Judge Joseph Force Crater, a noted jurist in New York City in the 1920s, disappeared August 6, 1930.  He was never found, and foul play was suspected.  After so many years, interest in him fizzled.  But somewhere along the way he became the inspiration for jokes about packrats and their holdings.   If you accumulated lots of things, chances were, you probably owned Judge Crater’s bones.  This was a standard gag until the nearly complete skeleton turned up at Mickey Tsimmis’s store. 

The police were reasonably certain about Tsimmis’s claim of innocence in the disappearance and death of Judge Crater, but they were curious about how the corpse came to be found in Hollywood.  Tsimmis’s Megalopolis Book Shop is almost 3000 miles from the theater district in mid-town Manhattan, where the jurist was last seen.
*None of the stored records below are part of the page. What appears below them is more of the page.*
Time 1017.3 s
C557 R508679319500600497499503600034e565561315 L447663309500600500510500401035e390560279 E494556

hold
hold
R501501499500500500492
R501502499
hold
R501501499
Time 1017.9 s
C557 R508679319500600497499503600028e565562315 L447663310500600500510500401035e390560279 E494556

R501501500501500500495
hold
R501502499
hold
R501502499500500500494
At this early stage of the investigation, Los Angeles County coroner’s assistant Maury Thanatopsis declined to make a definitive identification of the remains until all the results from the tests are in.  Although the skull was found to be wearing a derby with Judge Crater’s name embossed in gold on the headband, Thanatopsis urged caution.  He also refused to comment on the cigar found clenched in the skull’s teeth.  “I know it’s tempting to want to put ‘case closed’ to this matter of the late Judge Crater, but I think we should wait until the coroner finishes the examination,” said Mr. Thanatopsis. 

Mr. Tsimmis told the police he was rooting around his law book section – “I have more law books than the U. S. Supreme Court,” he claimed proudly.  “I was looking for my past due notice from the phone company.  They were going to cut off my phone service.”  He kept turning up bags and boxes of what appeared to be human remains and, with several other bits and pieces he found over the years and which he had stashed in the rest room, he was able to assemble a nearly complete human skeleton. 
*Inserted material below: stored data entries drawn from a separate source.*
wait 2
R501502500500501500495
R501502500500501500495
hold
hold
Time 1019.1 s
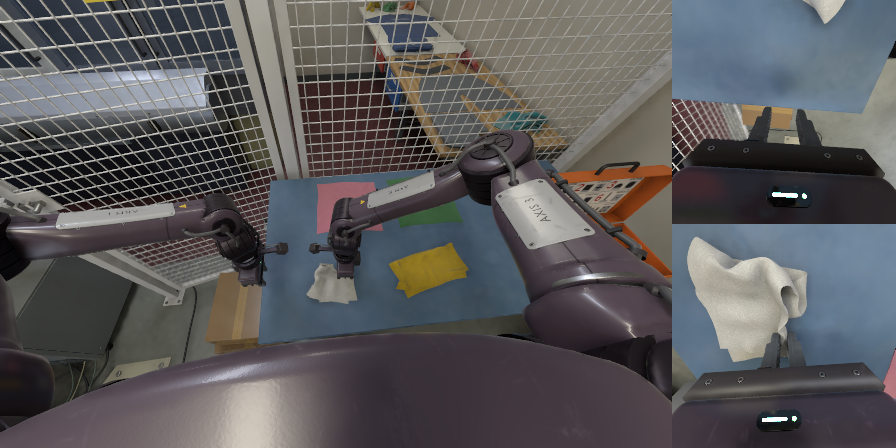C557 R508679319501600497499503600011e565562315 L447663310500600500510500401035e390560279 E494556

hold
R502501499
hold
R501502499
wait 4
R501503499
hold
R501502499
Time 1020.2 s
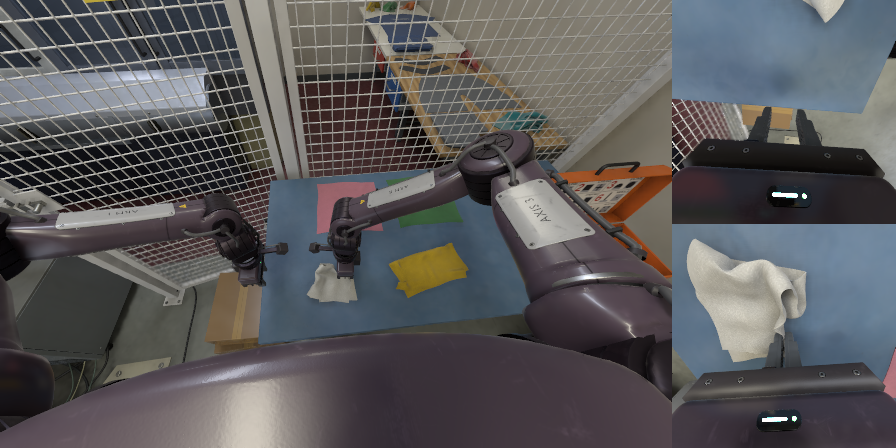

His first thought was that the bones belonged to the deceased from whose family he had bought an enormous collection of miscellaneous books back in 1960.  But that party had been a woman, and the presence of the bowler hat on the skull kicked that notion into a…well, into a tipped hat.

After several hours of questioning, Tsimmis was released.  He had never been a suspect in the death of Judge Crater. 

Outside Hollywood Police Station, Tsimmis seemed very agitated about the bones.  “They’re mine,” he said.  “I want them back.  I think I’ll set them out on display in a corner of the store.  Maybe call it the Judge Crater Reading Room.  That’ll be a nice memorial, don’t you think?”

[Note:  although the photo that accompanied this story is missing, printed below is the caption that appeared under it.]

Caption under photo:  Bookstore owner Mickey Tsimmis (flanked by detectives Hamilton Smegna and Dick Sideways) smiles broadly at all the attention he’s receiving while being led into Hollywood Police Station for questioning.

Editor's Note: Molto Tsouris: My Life With Mickey Tsimmis, will continue after Mr. Herr pieces together more note-scraps kept filed away in empty boxes of Honey Bunches of Oats ("The Breakfast Cereal That Loves You Back!") and Cheez-Its ("Real Cheese Matters." And at Booktryst real cheesy matters a lot, though not as acutely as at the Megalopolis Book Shop, where Mickey Tsimmis liberally cuts the Limburger, daily and often).